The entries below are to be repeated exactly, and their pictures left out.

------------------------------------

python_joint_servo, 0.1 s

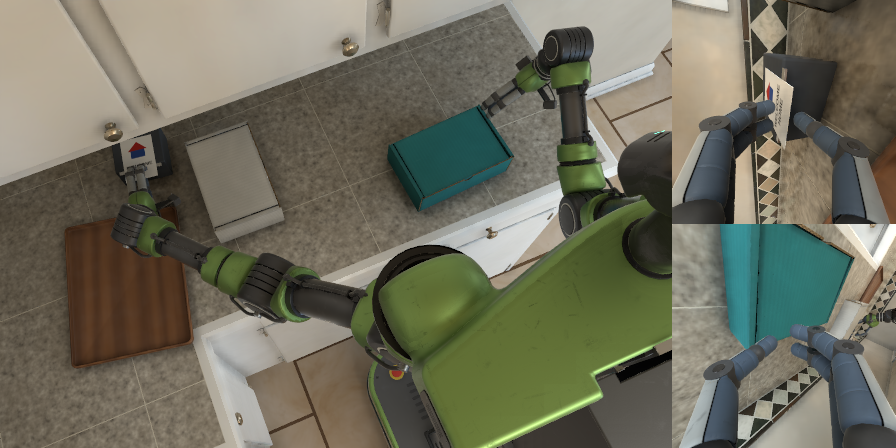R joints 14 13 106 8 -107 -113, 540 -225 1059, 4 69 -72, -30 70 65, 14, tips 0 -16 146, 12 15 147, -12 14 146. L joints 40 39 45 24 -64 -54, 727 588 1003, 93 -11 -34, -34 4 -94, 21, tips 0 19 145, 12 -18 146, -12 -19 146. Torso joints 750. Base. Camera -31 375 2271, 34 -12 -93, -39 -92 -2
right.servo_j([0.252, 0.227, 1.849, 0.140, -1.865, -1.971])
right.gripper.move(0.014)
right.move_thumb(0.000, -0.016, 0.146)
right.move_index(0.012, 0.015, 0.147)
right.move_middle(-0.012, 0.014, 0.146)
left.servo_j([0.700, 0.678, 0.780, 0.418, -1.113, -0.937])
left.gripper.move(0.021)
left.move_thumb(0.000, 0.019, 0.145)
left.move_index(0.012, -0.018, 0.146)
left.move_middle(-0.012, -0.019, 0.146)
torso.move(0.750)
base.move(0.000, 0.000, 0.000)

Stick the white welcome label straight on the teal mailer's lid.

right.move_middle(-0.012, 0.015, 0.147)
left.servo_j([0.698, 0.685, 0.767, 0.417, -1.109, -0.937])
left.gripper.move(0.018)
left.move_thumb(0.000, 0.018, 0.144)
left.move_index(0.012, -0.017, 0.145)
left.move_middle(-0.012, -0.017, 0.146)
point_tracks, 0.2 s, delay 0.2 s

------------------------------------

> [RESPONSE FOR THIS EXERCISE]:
python_joint_servo, 0.1 s

R joints 14 13 106 8 -107 -113, 540 -225 1059, 4 69 -72, -30 70 65, 14, tips 0 -16 146, 12 15 147, -12 14 146. L joints 40 39 45 24 -64 -54, 727 588 1003, 93 -11 -34, -34 4 -94, 21, tips 0 19 145, 12 -18 146, -12 -19 146. Torso joints 750. Base. Camera -31 375 2271, 34 -12 -93, -39 -92 -2
right.servo_j([0.252, 0.227, 1.849, 0.140, -1.865, -1.971])
right.gripper.move(0.014)
right.move_thumb(0.000, -0.016, 0.146)
right.move_index(0.012, 0.015, 0.147)
right.move_middle(-0.012, 0.014, 0.146)
left.servo_j([0.700, 0.678, 0.780, 0.418, -1.113, -0.937])
left.gripper.move(0.021)
left.move_thumb(0.000, 0.019, 0.145)
left.move_index(0.012, -0.018, 0.146)
left.move_middle(-0.012, -0.019, 0.146)
torso.move(0.750)
base.move(0.000, 0.000, 0.000)

Stick the white welcome label straight on the teal mailer's lid.

right.move_middle(-0.012, 0.015, 0.147)
left.servo_j([0.698, 0.685, 0.767, 0.417, -1.109, -0.937])
left.gripper.move(0.018)
left.move_thumb(0.000, 0.018, 0.144)
left.move_index(0.012, -0.017, 0.145)
left.move_middle(-0.012, -0.017, 0.146)
point_tracks, 0.2 s, delay 0.2 s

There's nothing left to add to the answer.